Quando a dor houver passado, talvez ainda reste algo de bom em suas lembranças sobre Cunala.

Ela se deita, olhos abertos fitando as espirais das conchas no teto. Pensa em Ilano, tão parecido com o pastor, mas cheio de uma doçura que nunca existiu no outro; pensa nele e fecha os olhos, as pálpebras de repente pesadas, tremores percorrendo sua pele enquanto a consciência afunda na espessa dimensão dos sonhos.

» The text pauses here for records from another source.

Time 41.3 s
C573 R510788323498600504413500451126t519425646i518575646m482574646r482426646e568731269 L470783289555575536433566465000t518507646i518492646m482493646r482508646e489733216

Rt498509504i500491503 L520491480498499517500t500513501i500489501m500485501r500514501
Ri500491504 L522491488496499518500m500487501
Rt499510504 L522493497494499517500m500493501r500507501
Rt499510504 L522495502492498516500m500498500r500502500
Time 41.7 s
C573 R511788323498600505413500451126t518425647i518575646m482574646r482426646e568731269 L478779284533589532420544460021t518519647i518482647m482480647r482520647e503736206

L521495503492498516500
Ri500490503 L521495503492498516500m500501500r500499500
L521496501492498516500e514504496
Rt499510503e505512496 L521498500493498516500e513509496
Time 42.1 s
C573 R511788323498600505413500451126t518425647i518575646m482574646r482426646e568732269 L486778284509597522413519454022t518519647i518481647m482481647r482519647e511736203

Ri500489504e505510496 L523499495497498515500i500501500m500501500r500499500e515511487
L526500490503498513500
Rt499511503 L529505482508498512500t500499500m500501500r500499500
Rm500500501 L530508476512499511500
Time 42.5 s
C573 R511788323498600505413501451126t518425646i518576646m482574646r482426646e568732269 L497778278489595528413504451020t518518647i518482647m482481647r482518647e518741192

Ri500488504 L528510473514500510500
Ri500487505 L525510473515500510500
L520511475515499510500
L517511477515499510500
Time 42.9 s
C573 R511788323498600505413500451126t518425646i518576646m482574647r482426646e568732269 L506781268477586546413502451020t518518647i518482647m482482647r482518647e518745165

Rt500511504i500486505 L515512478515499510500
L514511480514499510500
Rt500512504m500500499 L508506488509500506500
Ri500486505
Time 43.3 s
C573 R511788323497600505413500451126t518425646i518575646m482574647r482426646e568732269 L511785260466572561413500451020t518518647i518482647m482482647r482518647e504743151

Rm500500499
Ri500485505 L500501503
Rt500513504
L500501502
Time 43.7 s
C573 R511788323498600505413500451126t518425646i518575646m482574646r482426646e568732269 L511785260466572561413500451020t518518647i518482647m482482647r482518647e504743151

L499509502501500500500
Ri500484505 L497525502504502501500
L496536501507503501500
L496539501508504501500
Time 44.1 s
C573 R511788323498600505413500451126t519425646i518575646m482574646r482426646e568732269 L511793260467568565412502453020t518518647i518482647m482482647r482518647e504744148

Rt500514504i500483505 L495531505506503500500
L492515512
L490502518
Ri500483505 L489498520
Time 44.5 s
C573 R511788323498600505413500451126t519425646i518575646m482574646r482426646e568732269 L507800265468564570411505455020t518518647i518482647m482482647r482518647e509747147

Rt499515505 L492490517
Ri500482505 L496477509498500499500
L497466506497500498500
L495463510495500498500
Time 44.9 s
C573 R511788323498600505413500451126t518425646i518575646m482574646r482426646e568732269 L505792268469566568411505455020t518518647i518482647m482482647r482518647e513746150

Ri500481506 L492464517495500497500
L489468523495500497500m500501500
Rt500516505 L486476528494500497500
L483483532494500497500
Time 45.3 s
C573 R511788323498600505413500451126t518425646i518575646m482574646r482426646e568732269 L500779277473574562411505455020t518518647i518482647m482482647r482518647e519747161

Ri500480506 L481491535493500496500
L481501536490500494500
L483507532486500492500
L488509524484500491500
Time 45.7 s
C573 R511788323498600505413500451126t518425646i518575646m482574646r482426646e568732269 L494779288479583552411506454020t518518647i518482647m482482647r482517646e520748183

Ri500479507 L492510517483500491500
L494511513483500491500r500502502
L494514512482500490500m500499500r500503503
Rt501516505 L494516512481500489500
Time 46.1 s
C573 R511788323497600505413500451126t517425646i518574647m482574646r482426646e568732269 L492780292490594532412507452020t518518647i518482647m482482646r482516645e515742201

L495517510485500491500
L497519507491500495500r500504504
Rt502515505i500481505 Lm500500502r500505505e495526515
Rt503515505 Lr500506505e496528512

Seus membros já não lhe pertencem, ou talvez tenham deixado de existir. O corpo que coleia para fora do leito não obedece à sua vontade, e sim à voz do vingativo deus do rio, à maldição lançada sobre a jovem que rejeitou suas carícias. Ela se arrasta pelos cômodos do palácio, e o ruído de sua aproximação põe os servos em fuga enquanto a imagem do ouro acumulado invade seus pensamentos. É parte do seu fado, essa obsessão que cresce junto com a lua e a faz querer guardar seus tesouros, envolvê-los com as curvas de seu corpo e vigiá-lo para que ninguém o leve. Pois houve alguns, ela não sabe há quanto tempo, houve homens fortes e duas ou três mulheres que tentaram fazê-lo, e todos gritaram, cheios de horror e repugnância, quando a enorme serpente se ergueu diante deles. Seus rostos passam diante dela aos estilhaços, detalhes capturados em cacos de espelho: um par de olhos muito grandes, a barba escura de um heleno, os longos cachos da moça que era levada para ser escrava. Todos esses viveram com a feiticeira, todos ficaram no palácio durante a lua cheia -- todos tentaram roubar seus tesouros e por isso foram punidos. Seus traços se fundem num único rosto aterrorizado que ela revê enquanto sua pele sangra rasgada pelas arestas do metal.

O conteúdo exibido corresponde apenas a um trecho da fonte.